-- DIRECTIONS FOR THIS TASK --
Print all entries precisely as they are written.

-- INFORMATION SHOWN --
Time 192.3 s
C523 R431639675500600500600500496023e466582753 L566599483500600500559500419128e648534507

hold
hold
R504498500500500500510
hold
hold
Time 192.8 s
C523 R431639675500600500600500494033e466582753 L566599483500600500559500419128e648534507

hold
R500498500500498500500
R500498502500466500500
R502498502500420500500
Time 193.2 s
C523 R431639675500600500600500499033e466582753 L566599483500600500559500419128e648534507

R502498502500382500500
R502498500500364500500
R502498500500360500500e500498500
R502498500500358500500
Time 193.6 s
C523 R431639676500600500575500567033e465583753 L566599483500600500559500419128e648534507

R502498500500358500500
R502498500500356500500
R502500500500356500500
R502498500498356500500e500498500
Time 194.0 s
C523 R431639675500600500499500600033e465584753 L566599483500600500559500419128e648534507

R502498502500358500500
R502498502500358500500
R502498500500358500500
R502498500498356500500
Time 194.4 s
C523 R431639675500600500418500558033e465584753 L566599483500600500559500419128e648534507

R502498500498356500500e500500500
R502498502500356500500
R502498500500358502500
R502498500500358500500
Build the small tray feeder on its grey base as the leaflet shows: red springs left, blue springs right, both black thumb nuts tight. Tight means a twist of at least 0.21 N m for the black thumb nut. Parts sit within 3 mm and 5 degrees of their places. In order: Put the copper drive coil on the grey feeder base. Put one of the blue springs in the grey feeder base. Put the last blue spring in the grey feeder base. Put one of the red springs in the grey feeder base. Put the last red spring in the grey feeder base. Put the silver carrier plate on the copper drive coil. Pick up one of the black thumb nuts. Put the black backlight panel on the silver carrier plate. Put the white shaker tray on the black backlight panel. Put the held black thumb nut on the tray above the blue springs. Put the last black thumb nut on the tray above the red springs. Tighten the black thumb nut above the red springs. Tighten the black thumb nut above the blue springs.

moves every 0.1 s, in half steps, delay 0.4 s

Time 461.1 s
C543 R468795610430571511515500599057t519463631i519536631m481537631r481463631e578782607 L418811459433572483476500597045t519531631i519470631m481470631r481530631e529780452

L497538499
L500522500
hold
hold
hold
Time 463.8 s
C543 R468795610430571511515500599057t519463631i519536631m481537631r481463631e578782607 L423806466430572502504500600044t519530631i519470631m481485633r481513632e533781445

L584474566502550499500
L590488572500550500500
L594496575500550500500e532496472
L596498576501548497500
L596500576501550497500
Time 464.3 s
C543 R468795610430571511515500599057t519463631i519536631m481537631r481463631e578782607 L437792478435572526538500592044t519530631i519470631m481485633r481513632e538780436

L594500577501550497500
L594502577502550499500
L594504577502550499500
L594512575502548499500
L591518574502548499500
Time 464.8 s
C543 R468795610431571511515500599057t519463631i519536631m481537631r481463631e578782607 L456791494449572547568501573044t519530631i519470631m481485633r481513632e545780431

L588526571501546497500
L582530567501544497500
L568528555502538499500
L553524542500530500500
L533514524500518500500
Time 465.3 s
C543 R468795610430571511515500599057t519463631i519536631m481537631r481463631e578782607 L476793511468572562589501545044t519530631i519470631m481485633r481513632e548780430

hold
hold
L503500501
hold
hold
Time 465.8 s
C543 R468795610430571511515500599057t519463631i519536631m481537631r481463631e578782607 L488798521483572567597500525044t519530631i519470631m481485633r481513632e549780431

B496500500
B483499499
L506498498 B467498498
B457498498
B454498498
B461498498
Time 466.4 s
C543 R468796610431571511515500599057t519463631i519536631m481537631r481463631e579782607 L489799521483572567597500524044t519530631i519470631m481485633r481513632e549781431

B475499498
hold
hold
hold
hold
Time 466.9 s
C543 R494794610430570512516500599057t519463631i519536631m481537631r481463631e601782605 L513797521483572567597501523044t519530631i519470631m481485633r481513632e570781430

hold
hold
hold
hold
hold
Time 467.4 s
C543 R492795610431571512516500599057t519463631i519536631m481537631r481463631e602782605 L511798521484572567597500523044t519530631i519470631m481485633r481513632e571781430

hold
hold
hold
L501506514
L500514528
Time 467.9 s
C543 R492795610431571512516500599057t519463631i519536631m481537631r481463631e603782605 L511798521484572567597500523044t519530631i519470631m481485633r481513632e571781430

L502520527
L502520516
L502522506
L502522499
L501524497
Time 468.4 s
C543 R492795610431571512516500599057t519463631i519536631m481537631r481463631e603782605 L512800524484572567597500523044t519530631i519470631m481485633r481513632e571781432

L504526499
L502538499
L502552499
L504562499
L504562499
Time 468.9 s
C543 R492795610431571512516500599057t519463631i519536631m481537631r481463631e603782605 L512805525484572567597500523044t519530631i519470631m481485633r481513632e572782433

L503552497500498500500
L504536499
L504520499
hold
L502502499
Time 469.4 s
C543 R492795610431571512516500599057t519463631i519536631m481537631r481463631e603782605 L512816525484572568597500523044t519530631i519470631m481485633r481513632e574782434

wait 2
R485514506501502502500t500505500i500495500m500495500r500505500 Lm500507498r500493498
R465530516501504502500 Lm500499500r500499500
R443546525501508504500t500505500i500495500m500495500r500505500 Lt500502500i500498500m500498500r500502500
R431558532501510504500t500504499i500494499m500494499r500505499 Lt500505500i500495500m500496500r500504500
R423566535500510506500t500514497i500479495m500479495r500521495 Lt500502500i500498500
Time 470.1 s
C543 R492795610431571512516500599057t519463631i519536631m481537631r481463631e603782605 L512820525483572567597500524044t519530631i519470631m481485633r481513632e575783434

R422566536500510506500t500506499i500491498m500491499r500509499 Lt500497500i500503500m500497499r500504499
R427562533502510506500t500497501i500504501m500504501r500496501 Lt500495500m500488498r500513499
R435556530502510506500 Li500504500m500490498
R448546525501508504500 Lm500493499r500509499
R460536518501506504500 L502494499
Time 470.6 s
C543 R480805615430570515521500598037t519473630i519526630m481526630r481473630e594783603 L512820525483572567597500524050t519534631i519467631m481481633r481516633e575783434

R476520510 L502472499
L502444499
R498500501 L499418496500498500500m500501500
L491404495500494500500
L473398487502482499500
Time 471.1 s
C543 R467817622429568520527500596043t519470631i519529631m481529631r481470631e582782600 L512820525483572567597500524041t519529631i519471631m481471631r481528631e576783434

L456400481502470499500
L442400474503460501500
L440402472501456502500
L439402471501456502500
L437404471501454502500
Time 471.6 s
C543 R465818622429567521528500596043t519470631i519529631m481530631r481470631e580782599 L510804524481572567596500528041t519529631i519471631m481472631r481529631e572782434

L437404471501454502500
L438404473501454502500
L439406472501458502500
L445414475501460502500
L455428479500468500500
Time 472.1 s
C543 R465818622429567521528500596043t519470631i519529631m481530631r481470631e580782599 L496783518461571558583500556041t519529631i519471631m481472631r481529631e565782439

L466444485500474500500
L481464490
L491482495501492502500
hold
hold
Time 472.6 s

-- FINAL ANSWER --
Time 192.3 s
C523 R431639675500600500600500496023e466582753 L566599483500600500559500419128e648534507

hold
hold
R504498500500500500510
hold
hold
Time 192.8 s
C523 R431639675500600500600500494033e466582753 L566599483500600500559500419128e648534507

hold
R500498500500498500500
R500498502500466500500
R502498502500420500500
Time 193.2 s
C523 R431639675500600500600500499033e466582753 L566599483500600500559500419128e648534507

R502498502500382500500
R502498500500364500500
R502498500500360500500e500498500
R502498500500358500500
Time 193.6 s
C523 R431639676500600500575500567033e465583753 L566599483500600500559500419128e648534507

R502498500500358500500
R502498500500356500500
R502500500500356500500
R502498500498356500500e500498500
Time 194.0 s
C523 R431639675500600500499500600033e465584753 L566599483500600500559500419128e648534507

R502498502500358500500
R502498502500358500500
R502498500500358500500
R502498500498356500500
Time 194.4 s
C523 R431639675500600500418500558033e465584753 L566599483500600500559500419128e648534507

R502498500498356500500e500500500
R502498502500356500500
R502498500500358502500
R502498500500358500500
Build the small tray feeder on its grey base as the leaflet shows: red springs left, blue springs right, both black thumb nuts tight. Tight means a twist of at least 0.21 N m for the black thumb nut. Parts sit within 3 mm and 5 degrees of their places. In order: Put the copper drive coil on the grey feeder base. Put one of the blue springs in the grey feeder base. Put the last blue spring in the grey feeder base. Put one of the red springs in the grey feeder base. Put the last red spring in the grey feeder base. Put the silver carrier plate on the copper drive coil. Pick up one of the black thumb nuts. Put the black backlight panel on the silver carrier plate. Put the white shaker tray on the black backlight panel. Put the held black thumb nut on the tray above the blue springs. Put the last black thumb nut on the tray above the red springs. Tighten the black thumb nut above the red springs. Tighten the black thumb nut above the blue springs.

moves every 0.1 s, in half steps, delay 0.4 s

Time 461.1 s
C543 R468795610430571511515500599057t519463631i519536631m481537631r481463631e578782607 L418811459433572483476500597045t519531631i519470631m481470631r481530631e529780452

L497538499
L500522500
hold
hold
hold
Time 463.8 s
C543 R468795610430571511515500599057t519463631i519536631m481537631r481463631e578782607 L423806466430572502504500600044t519530631i519470631m481485633r481513632e533781445

L584474566502550499500
L590488572500550500500
L594496575500550500500e532496472
L596498576501548497500
L596500576501550497500
Time 464.3 s
C543 R468795610430571511515500599057t519463631i519536631m481537631r481463631e578782607 L437792478435572526538500592044t519530631i519470631m481485633r481513632e538780436

L594500577501550497500
L594502577502550499500
L594504577502550499500
L594512575502548499500
L591518574502548499500
Time 464.8 s
C543 R468795610431571511515500599057t519463631i519536631m481537631r481463631e578782607 L456791494449572547568501573044t519530631i519470631m481485633r481513632e545780431

L588526571501546497500
L582530567501544497500
L568528555502538499500
L553524542500530500500
L533514524500518500500
Time 465.3 s
C543 R468795610430571511515500599057t519463631i519536631m481537631r481463631e578782607 L476793511468572562589501545044t519530631i519470631m481485633r481513632e548780430

hold
hold
L503500501
hold
hold
Time 465.8 s
C543 R468795610430571511515500599057t519463631i519536631m481537631r481463631e578782607 L488798521483572567597500525044t519530631i519470631m481485633r481513632e549780431

B496500500
B483499499
L506498498 B467498498
B457498498
B454498498
B461498498
Time 466.4 s
C543 R468796610431571511515500599057t519463631i519536631m481537631r481463631e579782607 L489799521483572567597500524044t519530631i519470631m481485633r481513632e549781431

B475499498
hold
hold
hold
hold
Time 466.9 s
C543 R494794610430570512516500599057t519463631i519536631m481537631r481463631e601782605 L513797521483572567597501523044t519530631i519470631m481485633r481513632e570781430

hold
hold
hold
hold
hold
Time 467.4 s
C543 R492795610431571512516500599057t519463631i519536631m481537631r481463631e602782605 L511798521484572567597500523044t519530631i519470631m481485633r481513632e571781430

hold
hold
hold
L501506514
L500514528
Time 467.9 s
C543 R492795610431571512516500599057t519463631i519536631m481537631r481463631e603782605 L511798521484572567597500523044t519530631i519470631m481485633r481513632e571781430

L502520527
L502520516
L502522506
L502522499
L501524497
Time 468.4 s
C543 R492795610431571512516500599057t519463631i519536631m481537631r481463631e603782605 L512800524484572567597500523044t519530631i519470631m481485633r481513632e571781432

L504526499
L502538499
L502552499
L504562499
L504562499
Time 468.9 s
C543 R492795610431571512516500599057t519463631i519536631m481537631r481463631e603782605 L512805525484572567597500523044t519530631i519470631m481485633r481513632e572782433

L503552497500498500500
L504536499
L504520499
hold
L502502499
Time 469.4 s
C543 R492795610431571512516500599057t519463631i519536631m481537631r481463631e603782605 L512816525484572568597500523044t519530631i519470631m481485633r481513632e574782434

wait 2
R485514506501502502500t500505500i500495500m500495500r500505500 Lm500507498r500493498
R465530516501504502500 Lm500499500r500499500
R443546525501508504500t500505500i500495500m500495500r500505500 Lt500502500i500498500m500498500r500502500
R431558532501510504500t500504499i500494499m500494499r500505499 Lt500505500i500495500m500496500r500504500
R423566535500510506500t500514497i500479495m500479495r500521495 Lt500502500i500498500
Time 470.1 s
C543 R492795610431571512516500599057t519463631i519536631m481537631r481463631e603782605 L512820525483572567597500524044t519530631i519470631m481485633r481513632e575783434

R422566536500510506500t500506499i500491498m500491499r500509499 Lt500497500i500503500m500497499r500504499
R427562533502510506500t500497501i500504501m500504501r500496501 Lt500495500m500488498r500513499
R435556530502510506500 Li500504500m500490498
R448546525501508504500 Lm500493499r500509499
R460536518501506504500 L502494499
Time 470.6 s
C543 R480805615430570515521500598037t519473630i519526630m481526630r481473630e594783603 L512820525483572567597500524050t519534631i519467631m481481633r481516633e575783434

R476520510 L502472499
L502444499
R498500501 L499418496500498500500m500501500
L491404495500494500500
L473398487502482499500
Time 471.1 s
C543 R467817622429568520527500596043t519470631i519529631m481529631r481470631e582782600 L512820525483572567597500524041t519529631i519471631m481471631r481528631e576783434

L456400481502470499500
L442400474503460501500
L440402472501456502500
L439402471501456502500
L437404471501454502500
Time 471.6 s
C543 R465818622429567521528500596043t519470631i519529631m481530631r481470631e580782599 L510804524481572567596500528041t519529631i519471631m481472631r481529631e572782434

L437404471501454502500
L438404473501454502500
L439406472501458502500
L445414475501460502500
L455428479500468500500
Time 472.1 s
C543 R465818622429567521528500596043t519470631i519529631m481530631r481470631e580782599 L496783518461571558583500556041t519529631i519471631m481472631r481529631e565782439

L466444485500474500500
L481464490
L491482495501492502500
hold
hold
Time 472.6 s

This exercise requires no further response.